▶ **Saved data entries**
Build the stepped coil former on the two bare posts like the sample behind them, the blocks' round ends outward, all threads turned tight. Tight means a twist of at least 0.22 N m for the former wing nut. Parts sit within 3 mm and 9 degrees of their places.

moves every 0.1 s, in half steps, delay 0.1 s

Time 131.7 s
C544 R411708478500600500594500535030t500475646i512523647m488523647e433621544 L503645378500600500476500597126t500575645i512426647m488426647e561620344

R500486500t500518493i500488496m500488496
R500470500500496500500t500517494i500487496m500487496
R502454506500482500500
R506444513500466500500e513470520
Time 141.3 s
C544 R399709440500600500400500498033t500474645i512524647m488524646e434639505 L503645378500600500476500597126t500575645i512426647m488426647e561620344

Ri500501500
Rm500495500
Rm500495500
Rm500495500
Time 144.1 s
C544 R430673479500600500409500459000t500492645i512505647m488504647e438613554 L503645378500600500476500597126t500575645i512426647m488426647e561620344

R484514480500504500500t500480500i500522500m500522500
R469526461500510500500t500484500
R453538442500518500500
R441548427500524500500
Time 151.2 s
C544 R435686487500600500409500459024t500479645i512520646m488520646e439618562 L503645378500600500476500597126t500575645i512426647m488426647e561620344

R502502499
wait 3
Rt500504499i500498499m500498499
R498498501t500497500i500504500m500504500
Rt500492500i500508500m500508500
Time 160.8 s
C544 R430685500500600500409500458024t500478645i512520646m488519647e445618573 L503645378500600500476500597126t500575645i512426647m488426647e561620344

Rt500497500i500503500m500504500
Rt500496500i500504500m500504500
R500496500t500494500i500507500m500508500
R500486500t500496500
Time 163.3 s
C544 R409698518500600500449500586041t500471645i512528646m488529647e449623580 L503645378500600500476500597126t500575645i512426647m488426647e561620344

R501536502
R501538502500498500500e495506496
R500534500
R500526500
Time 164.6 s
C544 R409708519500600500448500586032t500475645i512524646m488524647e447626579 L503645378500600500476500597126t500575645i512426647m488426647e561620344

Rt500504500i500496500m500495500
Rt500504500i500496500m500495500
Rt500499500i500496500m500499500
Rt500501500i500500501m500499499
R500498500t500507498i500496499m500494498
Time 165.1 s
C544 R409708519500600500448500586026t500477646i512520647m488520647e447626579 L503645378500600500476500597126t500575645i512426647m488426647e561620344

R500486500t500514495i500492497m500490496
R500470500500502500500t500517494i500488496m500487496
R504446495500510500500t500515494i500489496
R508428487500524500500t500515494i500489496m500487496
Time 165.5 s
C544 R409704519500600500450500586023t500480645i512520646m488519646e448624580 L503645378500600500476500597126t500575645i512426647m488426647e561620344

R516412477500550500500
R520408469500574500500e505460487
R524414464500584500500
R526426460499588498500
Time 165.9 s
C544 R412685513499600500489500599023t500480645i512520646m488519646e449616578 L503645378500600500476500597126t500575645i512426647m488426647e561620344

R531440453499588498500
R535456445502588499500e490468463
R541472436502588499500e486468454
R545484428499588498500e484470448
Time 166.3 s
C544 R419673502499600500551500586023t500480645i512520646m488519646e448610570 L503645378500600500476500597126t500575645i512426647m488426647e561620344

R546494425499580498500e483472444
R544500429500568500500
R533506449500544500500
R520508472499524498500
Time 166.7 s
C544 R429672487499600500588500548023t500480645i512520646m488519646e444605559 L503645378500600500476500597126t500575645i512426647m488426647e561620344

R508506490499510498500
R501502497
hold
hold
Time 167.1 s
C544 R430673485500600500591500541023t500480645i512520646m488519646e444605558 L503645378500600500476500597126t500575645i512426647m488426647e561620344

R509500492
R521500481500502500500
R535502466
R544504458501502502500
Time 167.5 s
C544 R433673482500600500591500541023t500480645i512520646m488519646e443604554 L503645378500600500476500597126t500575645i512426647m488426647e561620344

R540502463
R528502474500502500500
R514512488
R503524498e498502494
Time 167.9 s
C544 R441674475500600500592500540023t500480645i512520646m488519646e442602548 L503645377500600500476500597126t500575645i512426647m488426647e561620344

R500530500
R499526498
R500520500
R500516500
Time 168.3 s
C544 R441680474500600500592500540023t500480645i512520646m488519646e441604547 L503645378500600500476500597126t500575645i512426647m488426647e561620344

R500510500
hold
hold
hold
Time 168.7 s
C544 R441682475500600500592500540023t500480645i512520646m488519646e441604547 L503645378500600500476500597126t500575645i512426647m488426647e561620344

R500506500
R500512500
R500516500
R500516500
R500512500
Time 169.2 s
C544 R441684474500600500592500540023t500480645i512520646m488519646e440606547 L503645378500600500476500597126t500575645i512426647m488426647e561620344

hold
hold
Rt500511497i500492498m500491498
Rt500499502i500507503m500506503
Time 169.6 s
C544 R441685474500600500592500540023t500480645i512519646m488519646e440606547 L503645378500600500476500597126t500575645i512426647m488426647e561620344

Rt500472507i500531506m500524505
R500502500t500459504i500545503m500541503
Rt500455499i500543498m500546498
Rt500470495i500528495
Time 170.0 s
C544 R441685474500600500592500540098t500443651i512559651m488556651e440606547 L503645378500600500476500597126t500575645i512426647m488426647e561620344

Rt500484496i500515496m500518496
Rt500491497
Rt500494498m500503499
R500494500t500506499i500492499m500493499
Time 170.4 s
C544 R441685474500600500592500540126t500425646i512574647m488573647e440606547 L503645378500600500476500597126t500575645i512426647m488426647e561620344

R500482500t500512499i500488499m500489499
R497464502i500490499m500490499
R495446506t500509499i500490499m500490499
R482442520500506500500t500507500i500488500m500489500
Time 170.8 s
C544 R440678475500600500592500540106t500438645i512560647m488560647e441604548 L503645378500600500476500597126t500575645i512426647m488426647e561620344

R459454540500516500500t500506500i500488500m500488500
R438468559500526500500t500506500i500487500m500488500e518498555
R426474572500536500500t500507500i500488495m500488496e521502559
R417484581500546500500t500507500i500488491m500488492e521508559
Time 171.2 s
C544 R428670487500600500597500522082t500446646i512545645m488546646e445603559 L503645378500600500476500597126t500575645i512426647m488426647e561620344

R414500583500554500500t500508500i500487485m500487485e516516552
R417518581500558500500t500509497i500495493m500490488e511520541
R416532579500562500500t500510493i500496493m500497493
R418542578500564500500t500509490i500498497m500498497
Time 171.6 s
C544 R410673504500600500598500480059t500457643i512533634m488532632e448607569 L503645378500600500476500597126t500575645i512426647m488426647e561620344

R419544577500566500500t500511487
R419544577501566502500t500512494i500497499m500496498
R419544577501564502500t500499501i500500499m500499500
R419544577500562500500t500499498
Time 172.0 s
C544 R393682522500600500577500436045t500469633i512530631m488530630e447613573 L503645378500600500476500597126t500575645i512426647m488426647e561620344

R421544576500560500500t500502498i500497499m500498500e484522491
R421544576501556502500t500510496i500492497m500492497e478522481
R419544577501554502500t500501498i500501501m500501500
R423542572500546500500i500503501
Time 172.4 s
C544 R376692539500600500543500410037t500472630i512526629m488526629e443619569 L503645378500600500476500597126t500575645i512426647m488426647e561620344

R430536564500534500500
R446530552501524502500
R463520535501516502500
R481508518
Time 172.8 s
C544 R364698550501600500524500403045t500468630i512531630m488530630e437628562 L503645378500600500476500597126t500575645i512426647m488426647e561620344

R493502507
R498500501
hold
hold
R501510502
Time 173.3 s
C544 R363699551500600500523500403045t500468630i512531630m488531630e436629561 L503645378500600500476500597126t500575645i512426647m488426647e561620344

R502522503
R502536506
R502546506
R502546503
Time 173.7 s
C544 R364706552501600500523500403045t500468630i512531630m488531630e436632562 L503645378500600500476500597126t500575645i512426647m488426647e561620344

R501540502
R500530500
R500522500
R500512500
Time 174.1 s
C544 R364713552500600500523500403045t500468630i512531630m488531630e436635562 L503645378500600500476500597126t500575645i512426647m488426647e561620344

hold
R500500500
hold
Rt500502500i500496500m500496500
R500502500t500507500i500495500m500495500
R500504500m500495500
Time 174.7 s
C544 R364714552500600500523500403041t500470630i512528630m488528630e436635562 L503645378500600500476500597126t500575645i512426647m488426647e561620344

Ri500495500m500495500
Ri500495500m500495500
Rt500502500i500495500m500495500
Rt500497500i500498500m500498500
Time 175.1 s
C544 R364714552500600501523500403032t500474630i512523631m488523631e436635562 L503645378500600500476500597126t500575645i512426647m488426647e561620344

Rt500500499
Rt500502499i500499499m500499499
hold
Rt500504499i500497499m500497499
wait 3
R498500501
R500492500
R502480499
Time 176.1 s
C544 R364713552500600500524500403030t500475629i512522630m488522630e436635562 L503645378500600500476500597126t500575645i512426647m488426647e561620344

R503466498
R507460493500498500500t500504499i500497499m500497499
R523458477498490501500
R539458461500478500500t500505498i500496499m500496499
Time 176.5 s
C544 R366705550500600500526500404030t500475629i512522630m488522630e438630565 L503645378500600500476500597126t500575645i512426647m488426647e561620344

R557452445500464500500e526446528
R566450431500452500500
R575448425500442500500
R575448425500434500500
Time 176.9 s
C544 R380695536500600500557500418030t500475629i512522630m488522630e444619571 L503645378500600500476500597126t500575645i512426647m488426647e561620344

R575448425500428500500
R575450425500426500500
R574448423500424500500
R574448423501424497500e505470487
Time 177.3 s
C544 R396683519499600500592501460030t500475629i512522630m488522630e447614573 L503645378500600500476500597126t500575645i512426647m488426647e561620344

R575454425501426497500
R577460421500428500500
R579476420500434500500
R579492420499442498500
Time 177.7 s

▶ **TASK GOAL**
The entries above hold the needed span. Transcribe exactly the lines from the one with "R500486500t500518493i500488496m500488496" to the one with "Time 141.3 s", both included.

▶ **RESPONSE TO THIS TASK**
R500486500t500518493i500488496m500488496
R500470500500496500500t500517494i500487496m500487496
R502454506500482500500
R506444513500466500500e513470520
Time 141.3 s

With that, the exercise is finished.